Bug #6220
openstate mismatch with host-initiated traffic matching binat to IP not locally assigned
0%
Description
Replies to traffic initiated from the host itself, translated by binat, to a target IP that isn't locally assigned on the system, results in a state mismatch on reply traffic. Simplified (as much as possible) example.
OS setup:
vtnet0 - 172.30.6.133/24 - acting as WAN vtnet1 - 192.168.1.1/24 - acting as LAN 172.30.6.1 default gateway 172.30.6.88/32 routed to 172.30.6.133 by 6.1
pf.conf:
binat on vtnet0 from 192.168.1.1 to any -> 172.30.6.88 pass out quick from any to any block quick from any to any
Then generate some traffic that matches the binat.
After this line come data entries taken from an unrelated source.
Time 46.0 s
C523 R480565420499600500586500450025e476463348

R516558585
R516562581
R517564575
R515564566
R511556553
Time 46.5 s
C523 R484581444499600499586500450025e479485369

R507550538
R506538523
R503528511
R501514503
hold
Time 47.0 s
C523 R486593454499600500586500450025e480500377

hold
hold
# ping -S 192.168.1.1 172.30.6.1
and you get no reply. Counters show the egress traffic matches the binat and 'pass out' rules, but the replies match the block rule.
# pfctl -vvsn @0(0) binat on vtnet0 inet from 192.168.1.1 to any -> 172.30.6.88 [ Evaluations: 38 Packets: 6 Bytes: 504 States: 1 ] [ Inserted: pid 20547 State Creations: 1 ] # pfctl -vvsr @0(0) pass out quick all flags S/SA keep state [ Evaluations: 45 Packets: 32 Bytes: 2824 States: 4 ] [ Inserted: pid 20547 State Creations: 6 ] @1(0) block drop quick all [ Evaluations: 39 Packets: 39 Bytes: 3609 States: 0 ] [ Inserted: pid 20547 State Creations: 0 ]
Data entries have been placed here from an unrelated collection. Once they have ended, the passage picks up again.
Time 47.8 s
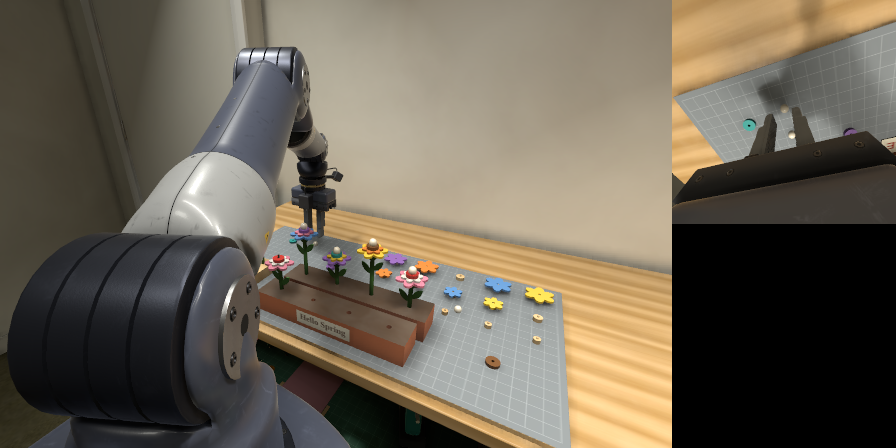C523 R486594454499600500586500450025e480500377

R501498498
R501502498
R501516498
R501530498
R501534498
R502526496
The state that's created is correct.
# pfctl -vvss | grep -A 2 icmp vtnet0 icmp 172.30.6.88:51795 (192.168.1.1:51795) -> 172.30.6.1:51795 0:0 age 00:00:03, expires in 00:00:10, 4:4 pkts, 336:336 bytes, rule 0 id: 000000005717dd2c creatorid: 776a8091
If you change the ruleset to allow the reply traffic, you get the first ping response, but nothing subsequent because the ping reply state prevents it from matching the binat state, so subsequent echo requests go out without the binat's translation.
This pf.conf:
binat on vtnet0 from 192.168.1.1 to any -> 172.30.6.88 pass out quick from any to any pass in quick from any to any
With the same ping, you get one reply and nothing further.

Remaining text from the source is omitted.